In the early 1900s, cherry pickers, or bucket trucks as we know them today, were based off of Roman applications that allowed the creation of modernized lifts to reach higher up. Jay Eitel invented the cherry picker out of anger after spending long, hot summer days picking cherries. While maneuvering his ladder, Eitel was determined to invent a smarter way to work.
A Brief History
It wasn’t until after Eitel founded Telsta Corporation, located in Sunnyvale California, that his invention took off. Bell Telephone Company, founded in July of 1877 in Boston, Massachusetts, started using the cherry picker. Soon, the cherry picker was adapted by the telecommunications industry and widely known.
As you can probably guess, the name cherry picker came from the fact that the trucks were used to pick cherries from cherry trees. These trucks had many advantages – they were safer than climbing a ladder, they did little damage to the tree itself, and the trucks made it easier to move from tree to tree.
As the popularity of the cherry picker began to grow, industries tweaked the truck to their advantage. For example, the utility industry saw this truck with the means of being modified and used to fix utility lines. This opportunity made early lineman work faster as well as safer. Soon enough, the forestry, mining and construction industries picked up on how this truck could benefit them and started using it.

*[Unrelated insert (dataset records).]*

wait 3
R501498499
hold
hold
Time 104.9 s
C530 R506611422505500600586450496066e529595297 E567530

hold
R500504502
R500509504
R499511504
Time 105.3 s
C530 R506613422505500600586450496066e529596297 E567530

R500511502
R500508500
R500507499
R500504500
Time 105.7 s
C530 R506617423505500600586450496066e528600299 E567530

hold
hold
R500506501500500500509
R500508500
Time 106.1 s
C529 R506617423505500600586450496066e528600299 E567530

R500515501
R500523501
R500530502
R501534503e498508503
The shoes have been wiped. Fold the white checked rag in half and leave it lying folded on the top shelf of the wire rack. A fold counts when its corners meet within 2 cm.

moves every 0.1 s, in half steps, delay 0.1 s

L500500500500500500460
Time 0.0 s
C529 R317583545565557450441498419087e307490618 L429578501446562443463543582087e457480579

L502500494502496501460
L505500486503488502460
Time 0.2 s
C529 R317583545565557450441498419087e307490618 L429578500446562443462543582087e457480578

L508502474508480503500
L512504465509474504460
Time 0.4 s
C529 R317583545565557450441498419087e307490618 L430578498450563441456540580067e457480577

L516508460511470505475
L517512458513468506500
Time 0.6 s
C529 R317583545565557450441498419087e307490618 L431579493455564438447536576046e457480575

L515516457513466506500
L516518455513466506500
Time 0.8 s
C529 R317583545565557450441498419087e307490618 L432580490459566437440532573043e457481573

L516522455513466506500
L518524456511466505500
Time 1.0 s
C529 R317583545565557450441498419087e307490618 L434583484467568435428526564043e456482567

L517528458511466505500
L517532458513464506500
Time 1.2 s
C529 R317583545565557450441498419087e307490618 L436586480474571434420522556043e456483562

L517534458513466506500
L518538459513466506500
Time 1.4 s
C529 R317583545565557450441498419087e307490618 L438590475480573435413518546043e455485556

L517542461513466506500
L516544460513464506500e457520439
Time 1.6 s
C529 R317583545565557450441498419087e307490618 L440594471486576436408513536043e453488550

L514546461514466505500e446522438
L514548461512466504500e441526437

Today, some aspects of the original cherry picker truck are still in use. On newer models, the boom is in a position so that it can be multifunctional throughout different industries. Outriggers are a newer, and more popular, option to add more stability.
As fuel prices are on the rise, so is the cost of purchasing a bucket truck. In response, the truck is evolving, again, to be greener. This evolution will not only be kinder to the environment, but also allow the saving of operational costs. This new design will prompt the smaller size of the bucket truck making it more compact.